20.10.2017

„Hier kann man sich besser in die Augen sehen“

Interview mit Sascha Burchert (Greuther Fürth)

Ein Bild aus alten Zeiten: Sascha Burchert 2012 im Derby gegen den 1. FC Union (2:1). Foto: JouLux

Mit fast 28 Jahren ist Sascha Burchert (geboren am 30. Oktober 1989) im besten Fußballeralter, seine fraglos große Qualität konnte der 1,87 Meter große Torhüter bislang aber nur sporadisch unter Beweis stellen. Was vor allem daran lag, dass der gebürtige Berliner in seiner bisherigen Profilaufbahn, die er – mit Ausnahme einer halbjährigen Ausleih-Station beim norwegischen Erstligisten Vale­renga Oslo – von 2008 bis 2016 bei Hertha BSC verbrachte, sich zumeist Konkurrenten gegenübersah, die von seinen jeweiligen Trainern stets einen Tick besser eingeschätzt wurden.
Auch nach seinem Wechsel zum Zweitligisten Greuther Fürth, am Sonnabend zu Gast beim 1. FC Union (13 Uhr, Alte Försterei), musste sich der Blondschopf zunächst mit der Reservistenrolle zufrieden geben. Nach dem gründlich misslungenen Start der SpVgg sieht es allerdings ganz danach aus, als ob Burchert eine reelle Chance erhält, sich nachhaltig als neue Nummer eins der Franken zu empfehlen.
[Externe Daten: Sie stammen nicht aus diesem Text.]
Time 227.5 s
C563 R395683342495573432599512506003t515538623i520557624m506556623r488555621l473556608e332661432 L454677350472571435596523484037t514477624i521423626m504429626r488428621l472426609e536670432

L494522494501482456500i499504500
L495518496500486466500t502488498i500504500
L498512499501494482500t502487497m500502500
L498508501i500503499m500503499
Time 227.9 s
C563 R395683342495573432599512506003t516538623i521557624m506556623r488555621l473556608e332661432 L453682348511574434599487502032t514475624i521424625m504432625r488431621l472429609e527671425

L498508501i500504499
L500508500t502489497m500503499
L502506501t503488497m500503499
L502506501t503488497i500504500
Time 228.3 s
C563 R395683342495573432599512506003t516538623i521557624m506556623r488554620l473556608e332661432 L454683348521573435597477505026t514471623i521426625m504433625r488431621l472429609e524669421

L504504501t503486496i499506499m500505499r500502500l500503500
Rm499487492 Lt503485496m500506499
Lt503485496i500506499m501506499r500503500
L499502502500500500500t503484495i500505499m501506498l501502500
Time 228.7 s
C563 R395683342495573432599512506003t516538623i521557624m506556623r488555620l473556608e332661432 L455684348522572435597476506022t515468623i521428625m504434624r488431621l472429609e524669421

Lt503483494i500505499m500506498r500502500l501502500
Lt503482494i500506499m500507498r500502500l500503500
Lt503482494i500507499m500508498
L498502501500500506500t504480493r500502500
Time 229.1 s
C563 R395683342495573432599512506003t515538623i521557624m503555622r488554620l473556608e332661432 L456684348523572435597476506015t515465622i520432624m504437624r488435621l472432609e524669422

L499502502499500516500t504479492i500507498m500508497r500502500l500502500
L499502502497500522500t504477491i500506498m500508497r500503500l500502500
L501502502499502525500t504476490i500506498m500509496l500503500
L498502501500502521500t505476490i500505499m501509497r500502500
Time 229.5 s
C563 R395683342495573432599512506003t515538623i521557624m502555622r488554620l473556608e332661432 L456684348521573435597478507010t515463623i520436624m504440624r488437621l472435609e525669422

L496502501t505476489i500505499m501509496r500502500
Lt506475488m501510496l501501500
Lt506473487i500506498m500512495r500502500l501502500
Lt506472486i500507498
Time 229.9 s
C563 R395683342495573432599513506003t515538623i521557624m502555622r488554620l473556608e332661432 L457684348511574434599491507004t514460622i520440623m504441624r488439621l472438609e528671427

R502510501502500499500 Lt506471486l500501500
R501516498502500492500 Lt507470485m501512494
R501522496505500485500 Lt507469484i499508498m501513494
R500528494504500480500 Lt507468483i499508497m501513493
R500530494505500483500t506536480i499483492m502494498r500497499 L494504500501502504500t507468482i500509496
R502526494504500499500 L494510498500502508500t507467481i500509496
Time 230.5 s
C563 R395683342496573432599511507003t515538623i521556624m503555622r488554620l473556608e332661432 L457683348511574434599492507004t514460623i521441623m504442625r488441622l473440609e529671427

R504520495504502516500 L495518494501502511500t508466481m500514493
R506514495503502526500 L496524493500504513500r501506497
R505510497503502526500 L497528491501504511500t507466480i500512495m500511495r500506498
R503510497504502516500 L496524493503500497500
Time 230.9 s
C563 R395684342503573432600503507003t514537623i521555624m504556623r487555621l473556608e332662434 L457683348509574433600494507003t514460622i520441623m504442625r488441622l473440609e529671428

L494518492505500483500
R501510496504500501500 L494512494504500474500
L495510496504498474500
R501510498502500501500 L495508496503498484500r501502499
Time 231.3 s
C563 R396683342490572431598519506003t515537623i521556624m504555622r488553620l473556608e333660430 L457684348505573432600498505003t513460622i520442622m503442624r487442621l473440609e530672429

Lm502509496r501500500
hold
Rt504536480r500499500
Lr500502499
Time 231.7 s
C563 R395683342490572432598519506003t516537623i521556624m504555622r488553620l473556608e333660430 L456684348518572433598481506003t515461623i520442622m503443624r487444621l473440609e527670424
Fußball-Woche: Herr Burchert, in der vergangenen Saison haben Sie für die SpVgg Greuther Fürth insgesamt nur zwei Liga-Spiele absolviert, jeweils gegen Union. Das müssen Sie uns erklären.

Sascha Burchert:
„Gerne: Im Hinspiel ist mein Kollege Balázs Megyeri vor dem Spiel Papa geworden und nach Ungarn gereist, um die Geburt seiner Tochter mitzuerleben. Beim Rückspiel war es abgesprochen, dass ich das letzte Saison­spiel kriege.“

Stehen Sie gegen Union diesmal wieder im Tor?


Burchert:
„Natürlich hofft man als Fußballer, dass man spielen darf. Ob es dazu kommt, werden wir sehen.“

Die SpVgg steckt im Abstiegsstrudel, der Trainer (Damir Buric kam für Janos Radoki; die Red.) wurde bereits gewechselt. So richtig gebracht hat es noch nichts, oder?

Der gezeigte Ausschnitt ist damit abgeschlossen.